The poultry industry has quietly begun to bow to the demands of public health and consumer groups by greatly reducing the antibiotics that are fed to healthy chickens.
Long a mainstay of poultry farming, antibiotics have been justified as a means of preventing infection in chickens as well as enhancing growth. Opponents have bitterly criticized the industry for a strategy that they say contributes to a much larger public health problem: the growing resistance to antibiotics of disease-causing bacteria in humans.
Now it appears that, with little fanfare, the industry has begun to acquiesce. Three companies - Tyson Foods, Perdue Farms and Foster Farms, which produce a third of the chicken consumed by Americans each year - say they have voluntarily taken most or all of the antibiotics out of what they feed healthy chickens. In addition, the industry is turning away from an antibiotic used to treat sick birds because it is related to Cipro, the drug used to treat anthrax in humans. Some corporate consumers, including McDonald's, Wendy's and Popeye's, won't buy chicken that has been treated with it.

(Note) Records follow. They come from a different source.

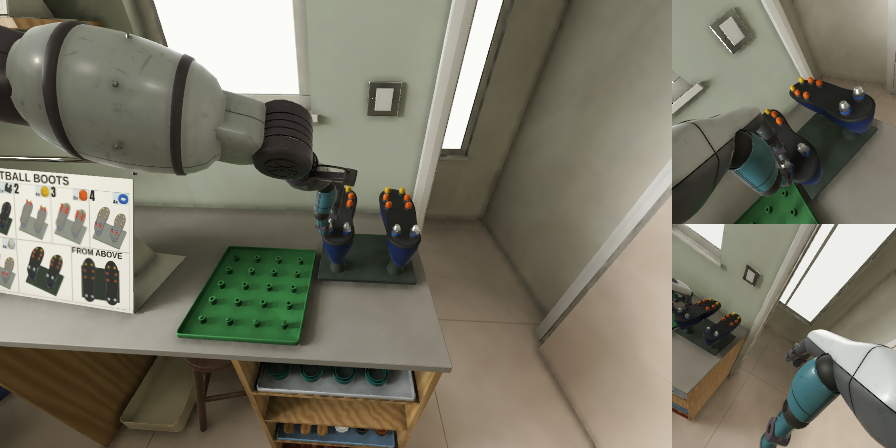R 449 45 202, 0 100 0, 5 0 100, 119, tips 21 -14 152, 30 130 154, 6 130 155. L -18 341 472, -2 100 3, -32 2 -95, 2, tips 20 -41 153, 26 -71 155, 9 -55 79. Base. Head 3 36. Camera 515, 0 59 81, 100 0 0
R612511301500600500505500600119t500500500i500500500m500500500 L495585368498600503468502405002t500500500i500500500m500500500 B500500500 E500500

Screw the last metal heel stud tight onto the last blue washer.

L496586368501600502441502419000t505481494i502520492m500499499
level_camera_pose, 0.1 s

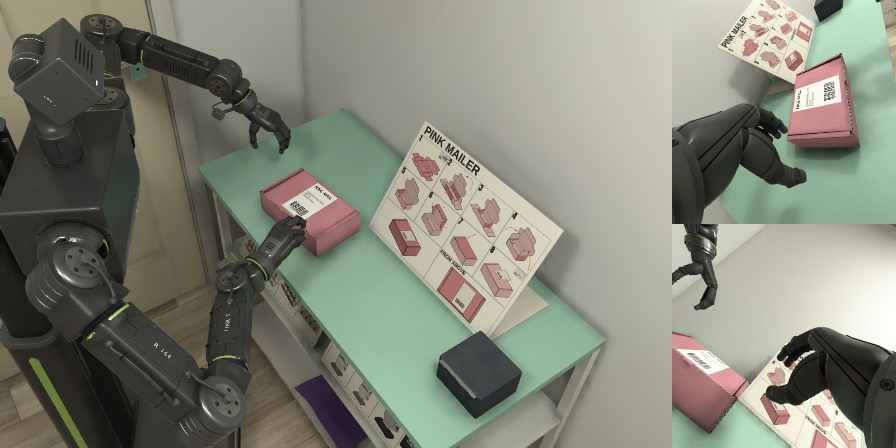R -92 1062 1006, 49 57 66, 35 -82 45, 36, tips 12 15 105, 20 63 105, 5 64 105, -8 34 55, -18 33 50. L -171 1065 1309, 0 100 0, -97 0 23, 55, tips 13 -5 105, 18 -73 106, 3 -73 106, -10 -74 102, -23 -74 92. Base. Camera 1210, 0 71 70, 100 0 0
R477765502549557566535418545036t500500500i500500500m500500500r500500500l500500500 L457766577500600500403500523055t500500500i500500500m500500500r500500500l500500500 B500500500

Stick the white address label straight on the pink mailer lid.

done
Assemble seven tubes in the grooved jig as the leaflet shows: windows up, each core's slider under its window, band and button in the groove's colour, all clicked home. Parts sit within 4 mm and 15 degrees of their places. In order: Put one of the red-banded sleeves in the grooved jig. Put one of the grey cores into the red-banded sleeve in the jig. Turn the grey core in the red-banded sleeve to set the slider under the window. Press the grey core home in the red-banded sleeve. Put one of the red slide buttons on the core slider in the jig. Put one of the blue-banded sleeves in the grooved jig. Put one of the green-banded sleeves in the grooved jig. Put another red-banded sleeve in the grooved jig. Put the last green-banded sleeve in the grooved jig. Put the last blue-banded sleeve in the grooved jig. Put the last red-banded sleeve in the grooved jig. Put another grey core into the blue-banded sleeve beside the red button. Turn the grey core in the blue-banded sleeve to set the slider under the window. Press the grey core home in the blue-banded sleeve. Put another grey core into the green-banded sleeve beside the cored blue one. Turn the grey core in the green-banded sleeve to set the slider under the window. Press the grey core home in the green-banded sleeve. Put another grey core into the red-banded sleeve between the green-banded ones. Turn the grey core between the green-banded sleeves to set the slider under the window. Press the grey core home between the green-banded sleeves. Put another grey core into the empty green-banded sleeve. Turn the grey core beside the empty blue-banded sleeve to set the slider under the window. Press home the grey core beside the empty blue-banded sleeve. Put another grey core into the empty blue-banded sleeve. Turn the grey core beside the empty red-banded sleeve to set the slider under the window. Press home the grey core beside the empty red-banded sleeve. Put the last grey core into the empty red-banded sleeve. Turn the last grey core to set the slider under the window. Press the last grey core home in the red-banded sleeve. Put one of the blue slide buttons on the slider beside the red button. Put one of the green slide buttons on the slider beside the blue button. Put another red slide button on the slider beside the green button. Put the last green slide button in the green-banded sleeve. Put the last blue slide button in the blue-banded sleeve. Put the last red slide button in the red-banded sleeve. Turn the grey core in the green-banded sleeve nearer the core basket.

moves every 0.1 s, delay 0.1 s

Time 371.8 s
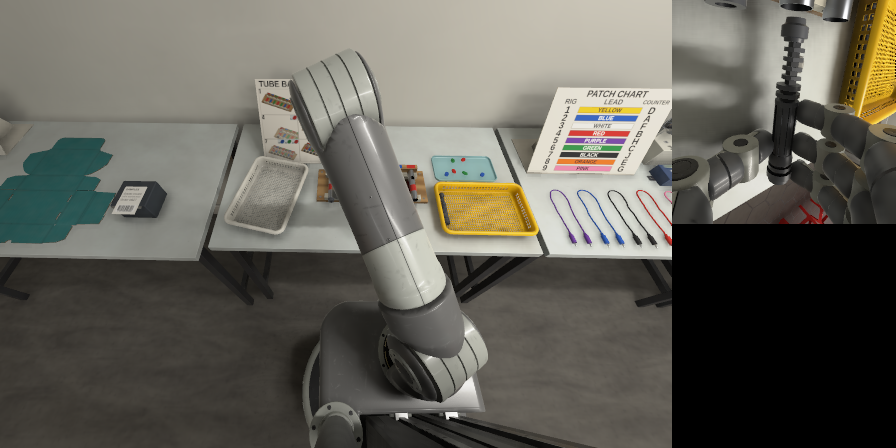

Despite the overall decrease in antibiotic use, there is no way for the consumer to know whether one of these companies' chickens has been treated with antibiotics. This is especially true of drugs used to treat sick chickens. Treating a few sick birds requires treating the entire flock, and flocks often number more than 30,000. The only way consumers can be certain the chickens have not been treated with antibiotics is to buy those labeled antibiotic-free, or organic.
Many opponents of the prevailing agricultural practices see these developments as a major step toward combating antibiotic resistance. But in the absence of any monitoring by the federal government, some remain skeptical about assertions that antibiotic use has been reduced. Because farmers are not required to report antibiotic use in animals, the reduction cannot be documented.
For more than 20 years, poultry producers have stoutly defended the use of antibiotics. The National Chicken Council, an industry trade association, maintains that antibiotics have always been used responsibly. "People well aware of antibiotic resistance in the industry are skeptical that we are the root of the problems," said Richard Lobb, spokesman for the council.